The reality is this. Down syndrome is here to stay. I am not ashamed of it. Yes, it is a big part of our lives. I have a tattoo on my arm that signifies how proud I am of my daughter and our family, so obviously, I am in it for life. Sienna’s diagnosis is written on her face, and it will be for the rest of her life. Sometimes, I am relieved that her face reveals her challenges. I see mothers with children on the spectrum. How do they explain that their child is not misbehaving, without pointing out their diagnosis? It’s a constant battle.

Motherhood is insecurity at all times. You make decisions on behalf of these tiny, incapable, humans. You hope that you are doing the right thing, but you don’t get to see the future. If you screw up, their happiness and place in this world are at risk, and all of that lands on you. It’s pressure. It’s stress. It’s hardship. It’s also beauty, fulfillment, and reward. All of these feelings coexist in my world, at this moment in time.
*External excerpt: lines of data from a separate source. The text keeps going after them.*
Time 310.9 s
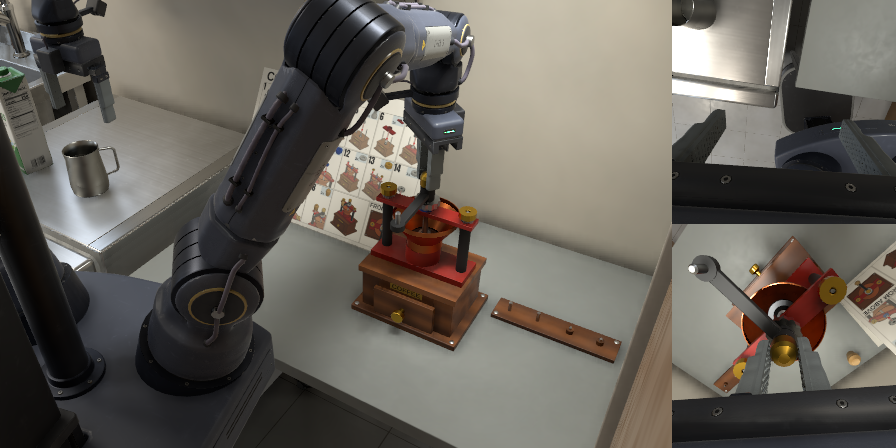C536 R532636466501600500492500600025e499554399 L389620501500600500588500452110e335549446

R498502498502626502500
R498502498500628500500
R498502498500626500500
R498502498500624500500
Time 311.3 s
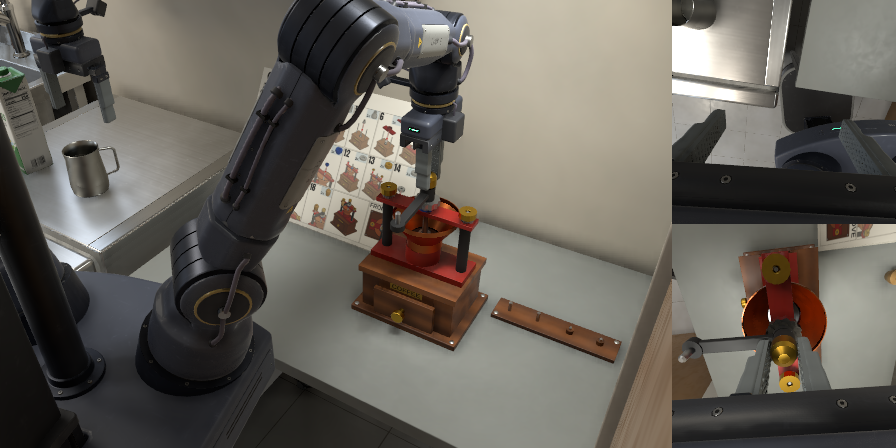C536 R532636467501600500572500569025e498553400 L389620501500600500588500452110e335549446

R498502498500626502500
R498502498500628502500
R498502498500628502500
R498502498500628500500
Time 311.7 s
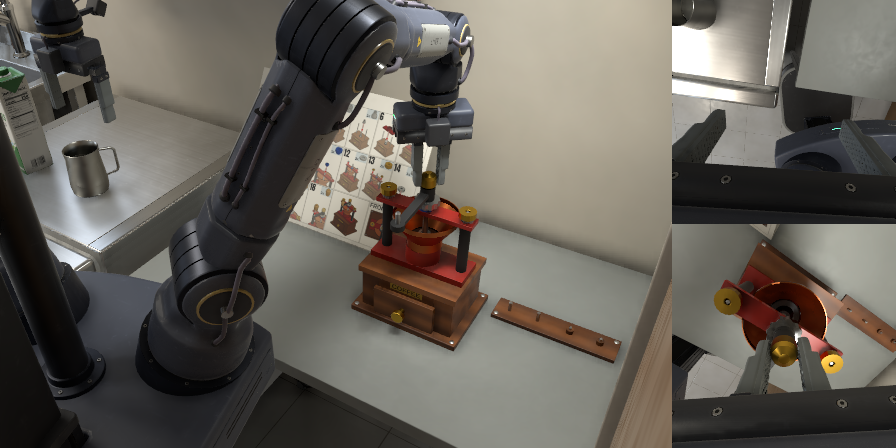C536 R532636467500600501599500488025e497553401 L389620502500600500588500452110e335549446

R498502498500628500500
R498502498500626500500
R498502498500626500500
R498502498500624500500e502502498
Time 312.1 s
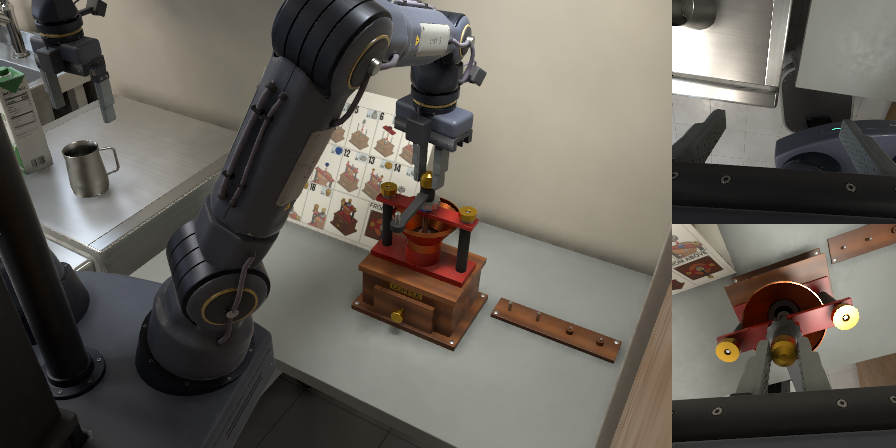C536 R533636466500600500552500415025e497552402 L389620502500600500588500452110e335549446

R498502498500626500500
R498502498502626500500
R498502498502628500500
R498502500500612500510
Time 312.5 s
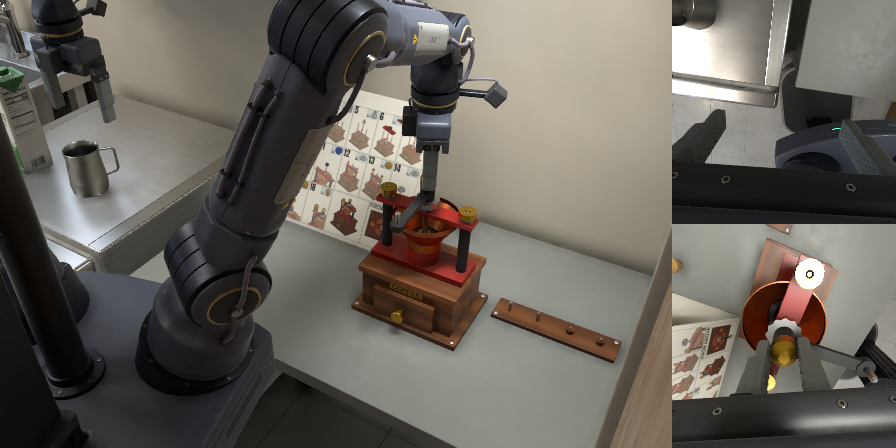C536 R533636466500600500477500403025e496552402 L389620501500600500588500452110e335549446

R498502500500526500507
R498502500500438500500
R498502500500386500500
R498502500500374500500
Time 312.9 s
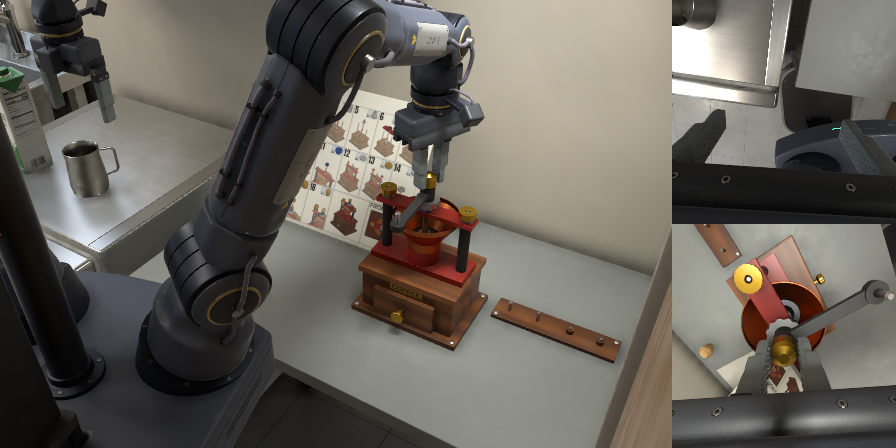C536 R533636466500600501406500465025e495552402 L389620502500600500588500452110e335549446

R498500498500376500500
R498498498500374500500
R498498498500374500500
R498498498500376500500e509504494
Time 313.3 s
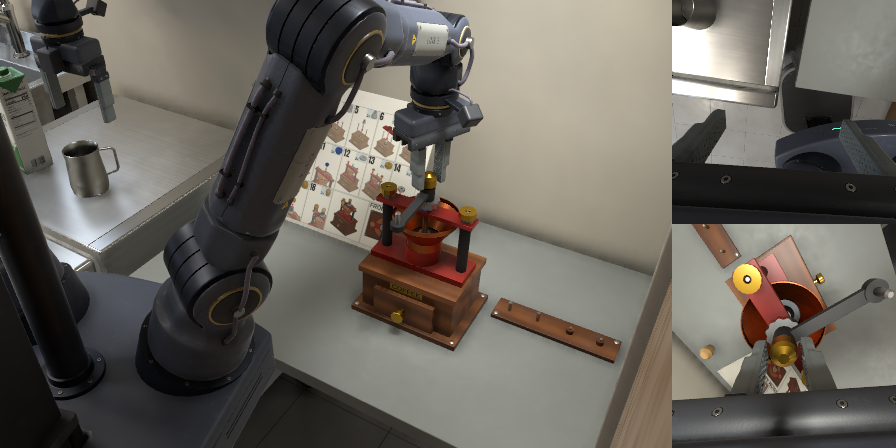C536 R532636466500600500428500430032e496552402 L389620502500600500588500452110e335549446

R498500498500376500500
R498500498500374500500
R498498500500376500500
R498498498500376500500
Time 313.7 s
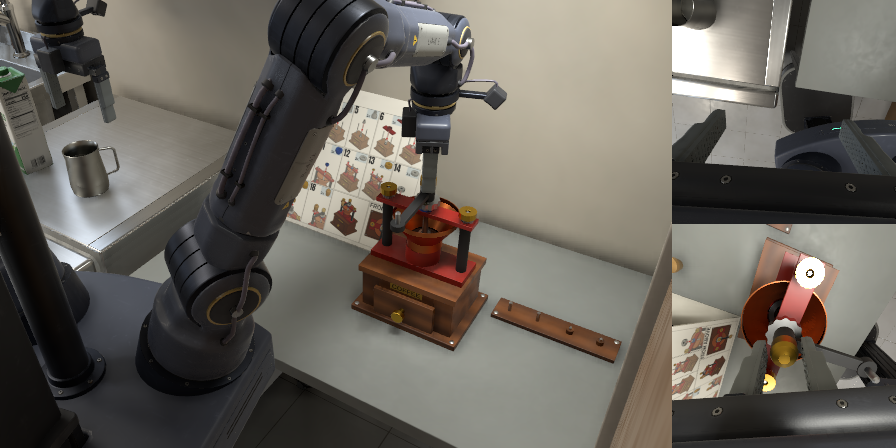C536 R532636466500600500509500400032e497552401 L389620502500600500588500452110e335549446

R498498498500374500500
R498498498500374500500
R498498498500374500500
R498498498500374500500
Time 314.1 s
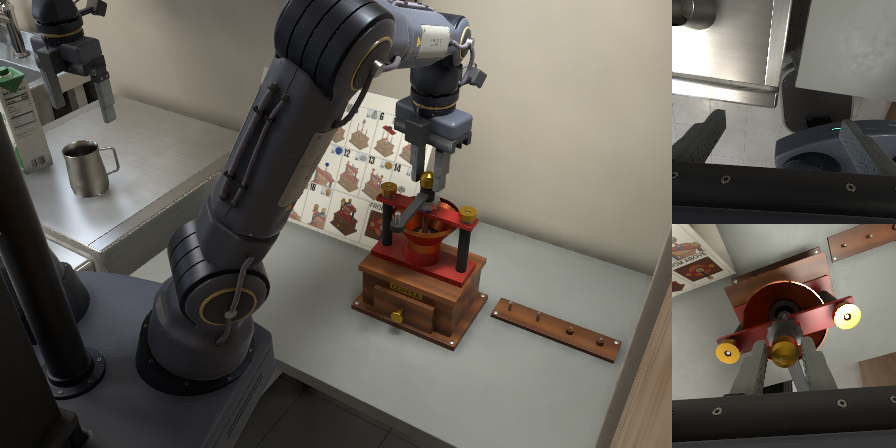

The truth is, I have no idea if I am doing the right thing. Does anyone? Aren’t we all just faking it? All I know is that it feels right. It feels right to visit schools and share Sienna. It feels right to use my voice to tell society how much color Sienna brings to our world. It feels right to talk about Down syndrome and her challenges, because they are my challenges too. I might change my mind some day. I reserve that right. For now, this is where we are.

If you don’t use your voice to tell your story, will anyone ever hear it? Will anyone ever learn from it? Your story is who you are, and our story is Down syndrome. Our story is girl power. Our story is miscarriages and infertility. Our story is heartbreak, adventure, and redemption. Thank you for reading about this life we got. You make this mom feel like she is doing something worthwhile.